On the war on Gaza, Safadi said the said that the situation in the Strip is deteriorating especially with several international relief organisations announcing halt to their services due to the restrictions imposed by the Israeli occupation forces.   

“The situation is already on the verge of explosion and we have seen decisions by other ministers allowing illegal settlers returning to settlements which Israel has dismantled years ago,” Safadi said,  adding “Such measures send but one single message that this Israeli government is carrying on with its illegal measures that undermine peace and the two-state solution and that push the region towards more escalation and instability.” 

Safadi said that Jordan and all Arab states supported the talks Egypt, Qatar and the US sponsored to achieve ceasefire and end the war in Gaza, adding, “We want an end to this conflict but its causes have to end first. All Arab states have condemned the killing of civilians on October 7 but we never heard a single Israeli official condemning the killing of more than 35,000 Palestinians in Gaza, 70 per cent of them were children and women.” 

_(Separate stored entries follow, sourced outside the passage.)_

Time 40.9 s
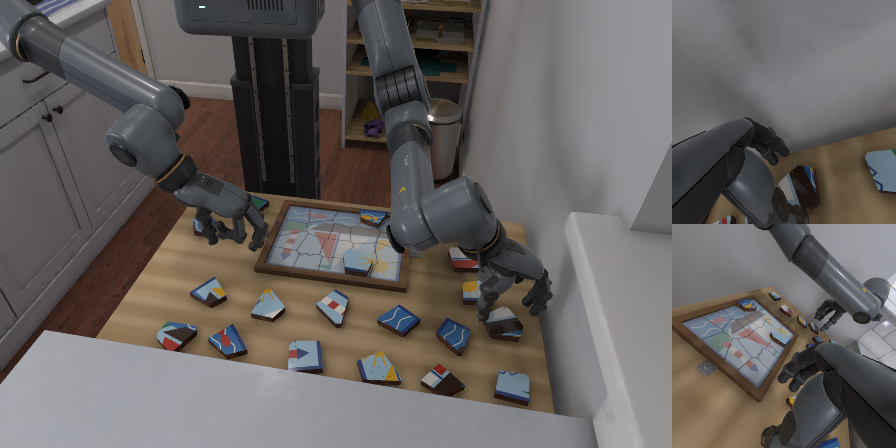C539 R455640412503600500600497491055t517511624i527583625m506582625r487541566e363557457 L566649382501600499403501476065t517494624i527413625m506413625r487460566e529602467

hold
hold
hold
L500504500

“October 7 did not happen in a vacuum and we have to put the issue within its context to know how to deal with it. The root cause for the region’s conflict is the occupation.” 

For his part, Szijjártó expressed appreciation for Jordan’s support to refugees, saying, “If Jordan did not provide for hundreds of thousands of refugees, we would have done that. Jordan deserves support from Europe.”

He also said that Hungary, during its presidency of the EU, would request a meeting of the European-Jordanian Council to discuss ways of support to the union could extend to Jordan to alleviate the burdens on the Kingdom and on Europe resulting from immigration influxes. 

Szijjártó said that Hungary has extended $4 million to Jordan over the last five years in assistance to refugees and, adding that an office for Hungary Helps would open in Jordan so that his country would be able to continue with this humanitarian work. 

Szijjártó said, “Hungary’s position is based on four points regarding the current situation in the Middle East. First, we reject terrorism, extremism … and what happened on October 7 is unacceptable to us, and the international community must come together to prevent something like this in the future. Secondly, civilians must be protected in any armed conflict that may occur in the world for any reason. Thirdly, refugees must be assisted and humanitarian work must not be hindered …Fourthly, there is a Hungarian citizen still among the hostages, so it is very important for us that the hostages be freed and have their freedom regained.”